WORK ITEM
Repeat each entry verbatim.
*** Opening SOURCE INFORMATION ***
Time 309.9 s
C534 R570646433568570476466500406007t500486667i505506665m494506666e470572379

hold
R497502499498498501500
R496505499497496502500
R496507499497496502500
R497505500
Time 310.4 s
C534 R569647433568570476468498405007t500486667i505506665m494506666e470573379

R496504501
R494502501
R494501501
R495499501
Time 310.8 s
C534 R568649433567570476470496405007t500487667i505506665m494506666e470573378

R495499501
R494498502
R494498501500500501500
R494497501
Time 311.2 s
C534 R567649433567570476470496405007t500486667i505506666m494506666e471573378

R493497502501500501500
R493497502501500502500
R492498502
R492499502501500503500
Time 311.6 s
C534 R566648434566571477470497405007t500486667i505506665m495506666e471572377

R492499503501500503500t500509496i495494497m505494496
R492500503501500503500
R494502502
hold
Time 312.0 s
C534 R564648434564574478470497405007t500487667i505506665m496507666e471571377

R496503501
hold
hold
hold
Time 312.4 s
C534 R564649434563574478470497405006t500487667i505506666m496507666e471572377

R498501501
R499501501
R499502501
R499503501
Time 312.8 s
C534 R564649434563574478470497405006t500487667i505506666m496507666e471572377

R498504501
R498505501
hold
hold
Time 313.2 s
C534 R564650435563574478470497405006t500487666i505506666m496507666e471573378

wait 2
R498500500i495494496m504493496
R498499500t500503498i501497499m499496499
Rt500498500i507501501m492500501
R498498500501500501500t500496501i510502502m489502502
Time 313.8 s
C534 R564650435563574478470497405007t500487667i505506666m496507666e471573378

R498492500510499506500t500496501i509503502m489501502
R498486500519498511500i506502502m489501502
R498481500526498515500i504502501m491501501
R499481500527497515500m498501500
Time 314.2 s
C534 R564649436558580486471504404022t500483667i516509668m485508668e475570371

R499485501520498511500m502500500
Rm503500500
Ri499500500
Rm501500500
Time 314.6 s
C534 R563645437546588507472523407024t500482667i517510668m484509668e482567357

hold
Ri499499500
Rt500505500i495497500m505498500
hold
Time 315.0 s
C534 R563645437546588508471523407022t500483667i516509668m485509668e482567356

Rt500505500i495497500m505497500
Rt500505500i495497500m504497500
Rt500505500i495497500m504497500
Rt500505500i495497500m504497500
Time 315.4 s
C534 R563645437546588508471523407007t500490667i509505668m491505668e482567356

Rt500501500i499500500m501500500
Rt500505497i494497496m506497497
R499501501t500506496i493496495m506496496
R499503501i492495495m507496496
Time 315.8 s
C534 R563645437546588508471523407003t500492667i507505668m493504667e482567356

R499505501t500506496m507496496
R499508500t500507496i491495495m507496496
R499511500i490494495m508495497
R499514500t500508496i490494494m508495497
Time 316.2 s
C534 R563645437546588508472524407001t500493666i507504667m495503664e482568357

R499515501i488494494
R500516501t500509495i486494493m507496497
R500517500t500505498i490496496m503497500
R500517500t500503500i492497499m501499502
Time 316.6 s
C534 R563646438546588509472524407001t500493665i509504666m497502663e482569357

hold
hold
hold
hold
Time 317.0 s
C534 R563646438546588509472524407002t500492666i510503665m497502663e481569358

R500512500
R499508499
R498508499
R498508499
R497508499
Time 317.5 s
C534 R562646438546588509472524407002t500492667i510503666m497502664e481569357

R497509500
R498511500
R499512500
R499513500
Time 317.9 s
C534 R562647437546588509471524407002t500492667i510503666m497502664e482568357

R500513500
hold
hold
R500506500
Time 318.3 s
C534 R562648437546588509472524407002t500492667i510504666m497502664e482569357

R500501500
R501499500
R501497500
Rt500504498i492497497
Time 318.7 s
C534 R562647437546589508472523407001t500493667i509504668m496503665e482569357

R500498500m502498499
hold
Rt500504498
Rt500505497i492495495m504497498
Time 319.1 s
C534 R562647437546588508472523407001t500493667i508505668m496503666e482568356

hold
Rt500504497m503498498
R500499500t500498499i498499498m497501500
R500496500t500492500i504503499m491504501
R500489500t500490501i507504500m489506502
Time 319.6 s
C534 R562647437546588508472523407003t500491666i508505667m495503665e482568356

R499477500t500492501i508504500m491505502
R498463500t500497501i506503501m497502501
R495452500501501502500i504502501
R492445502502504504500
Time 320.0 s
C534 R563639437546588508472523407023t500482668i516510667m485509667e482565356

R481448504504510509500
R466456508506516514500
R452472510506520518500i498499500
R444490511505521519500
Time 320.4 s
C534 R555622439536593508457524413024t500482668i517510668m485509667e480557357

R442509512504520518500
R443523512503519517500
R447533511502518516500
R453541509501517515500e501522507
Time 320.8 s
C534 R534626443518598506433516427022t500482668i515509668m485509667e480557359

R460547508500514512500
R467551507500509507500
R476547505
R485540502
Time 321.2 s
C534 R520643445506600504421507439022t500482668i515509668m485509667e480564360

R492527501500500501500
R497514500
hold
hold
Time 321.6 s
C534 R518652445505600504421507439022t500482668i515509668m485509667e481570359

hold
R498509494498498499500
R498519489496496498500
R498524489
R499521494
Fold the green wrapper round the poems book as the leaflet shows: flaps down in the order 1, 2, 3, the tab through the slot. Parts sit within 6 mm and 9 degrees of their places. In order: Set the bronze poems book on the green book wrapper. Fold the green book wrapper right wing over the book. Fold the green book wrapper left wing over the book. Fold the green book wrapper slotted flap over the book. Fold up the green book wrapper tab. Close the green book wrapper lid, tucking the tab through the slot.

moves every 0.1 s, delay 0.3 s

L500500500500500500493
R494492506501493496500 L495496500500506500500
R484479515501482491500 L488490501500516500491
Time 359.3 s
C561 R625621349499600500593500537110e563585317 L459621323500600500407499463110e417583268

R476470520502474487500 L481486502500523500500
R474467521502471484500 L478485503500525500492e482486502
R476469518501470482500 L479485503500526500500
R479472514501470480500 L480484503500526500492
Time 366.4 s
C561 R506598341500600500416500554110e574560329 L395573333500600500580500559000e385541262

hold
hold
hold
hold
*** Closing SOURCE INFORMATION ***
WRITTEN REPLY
Time 309.9 s
C534 R570646433568570476466500406007t500486667i505506665m494506666e470572379

hold
R497502499498498501500
R496505499497496502500
R496507499497496502500
R497505500
Time 310.4 s
C534 R569647433568570476468498405007t500486667i505506665m494506666e470573379

R496504501
R494502501
R494501501
R495499501
Time 310.8 s
C534 R568649433567570476470496405007t500487667i505506665m494506666e470573378

R495499501
R494498502
R494498501500500501500
R494497501
Time 311.2 s
C534 R567649433567570476470496405007t500486667i505506666m494506666e471573378

R493497502501500501500
R493497502501500502500
R492498502
R492499502501500503500
Time 311.6 s
C534 R566648434566571477470497405007t500486667i505506665m495506666e471572377

R492499503501500503500t500509496i495494497m505494496
R492500503501500503500
R494502502
hold
Time 312.0 s
C534 R564648434564574478470497405007t500487667i505506665m496507666e471571377

R496503501
hold
hold
hold
Time 312.4 s
C534 R564649434563574478470497405006t500487667i505506666m496507666e471572377

R498501501
R499501501
R499502501
R499503501
Time 312.8 s
C534 R564649434563574478470497405006t500487667i505506666m496507666e471572377

R498504501
R498505501
hold
hold
Time 313.2 s
C534 R564650435563574478470497405006t500487666i505506666m496507666e471573378

wait 2
R498500500i495494496m504493496
R498499500t500503498i501497499m499496499
Rt500498500i507501501m492500501
R498498500501500501500t500496501i510502502m489502502
Time 313.8 s
C534 R564650435563574478470497405007t500487667i505506666m496507666e471573378

R498492500510499506500t500496501i509503502m489501502
R498486500519498511500i506502502m489501502
R498481500526498515500i504502501m491501501
R499481500527497515500m498501500
Time 314.2 s
C534 R564649436558580486471504404022t500483667i516509668m485508668e475570371

R499485501520498511500m502500500
Rm503500500
Ri499500500
Rm501500500
Time 314.6 s
C534 R563645437546588507472523407024t500482667i517510668m484509668e482567357

hold
Ri499499500
Rt500505500i495497500m505498500
hold
Time 315.0 s
C534 R563645437546588508471523407022t500483667i516509668m485509668e482567356

Rt500505500i495497500m505497500
Rt500505500i495497500m504497500
Rt500505500i495497500m504497500
Rt500505500i495497500m504497500
Time 315.4 s
C534 R563645437546588508471523407007t500490667i509505668m491505668e482567356

Rt500501500i499500500m501500500
Rt500505497i494497496m506497497
R499501501t500506496i493496495m506496496
R499503501i492495495m507496496
Time 315.8 s
C534 R563645437546588508471523407003t500492667i507505668m493504667e482567356

R499505501t500506496m507496496
R499508500t500507496i491495495m507496496
R499511500i490494495m508495497
R499514500t500508496i490494494m508495497
Time 316.2 s
C534 R563645437546588508472524407001t500493666i507504667m495503664e482568357

R499515501i488494494
R500516501t500509495i486494493m507496497
R500517500t500505498i490496496m503497500
R500517500t500503500i492497499m501499502
Time 316.6 s
C534 R563646438546588509472524407001t500493665i509504666m497502663e482569357

hold
hold
hold
hold
Time 317.0 s
C534 R563646438546588509472524407002t500492666i510503665m497502663e481569358

R500512500
R499508499
R498508499
R498508499
R497508499
Time 317.5 s
C534 R562646438546588509472524407002t500492667i510503666m497502664e481569357

R497509500
R498511500
R499512500
R499513500
Time 317.9 s
C534 R562647437546588509471524407002t500492667i510503666m497502664e482568357

R500513500
hold
hold
R500506500
Time 318.3 s
C534 R562648437546588509472524407002t500492667i510504666m497502664e482569357

R500501500
R501499500
R501497500
Rt500504498i492497497
Time 318.7 s
C534 R562647437546589508472523407001t500493667i509504668m496503665e482569357

R500498500m502498499
hold
Rt500504498
Rt500505497i492495495m504497498
Time 319.1 s
C534 R562647437546588508472523407001t500493667i508505668m496503666e482568356

hold
Rt500504497m503498498
R500499500t500498499i498499498m497501500
R500496500t500492500i504503499m491504501
R500489500t500490501i507504500m489506502
Time 319.6 s
C534 R562647437546588508472523407003t500491666i508505667m495503665e482568356

R499477500t500492501i508504500m491505502
R498463500t500497501i506503501m497502501
R495452500501501502500i504502501
R492445502502504504500
Time 320.0 s
C534 R563639437546588508472523407023t500482668i516510667m485509667e482565356

R481448504504510509500
R466456508506516514500
R452472510506520518500i498499500
R444490511505521519500
Time 320.4 s
C534 R555622439536593508457524413024t500482668i517510668m485509667e480557357

R442509512504520518500
R443523512503519517500
R447533511502518516500
R453541509501517515500e501522507
Time 320.8 s
C534 R534626443518598506433516427022t500482668i515509668m485509667e480557359

R460547508500514512500
R467551507500509507500
R476547505
R485540502
Time 321.2 s
C534 R520643445506600504421507439022t500482668i515509668m485509667e480564360

R492527501500500501500
R497514500
hold
hold
Time 321.6 s
C534 R518652445505600504421507439022t500482668i515509668m485509667e481570359

hold
R498509494498498499500
R498519489496496498500
R498524489
R499521494
Fold the green wrapper round the poems book as the leaflet shows: flaps down in the order 1, 2, 3, the tab through the slot. Parts sit within 6 mm and 9 degrees of their places. In order: Set the bronze poems book on the green book wrapper. Fold the green book wrapper right wing over the book. Fold the green book wrapper left wing over the book. Fold the green book wrapper slotted flap over the book. Fold up the green book wrapper tab. Close the green book wrapper lid, tucking the tab through the slot.

moves every 0.1 s, delay 0.3 s

L500500500500500500493
R494492506501493496500 L495496500500506500500
R484479515501482491500 L488490501500516500491
Time 359.3 s
C561 R625621349499600500593500537110e563585317 L459621323500600500407499463110e417583268

R476470520502474487500 L481486502500523500500
R474467521502471484500 L478485503500525500492e482486502
R476469518501470482500 L479485503500526500500
R479472514501470480500 L480484503500526500492
Time 366.4 s
C561 R506598341500600500416500554110e574560329 L395573333500600500580500559000e385541262

hold
hold
hold
hold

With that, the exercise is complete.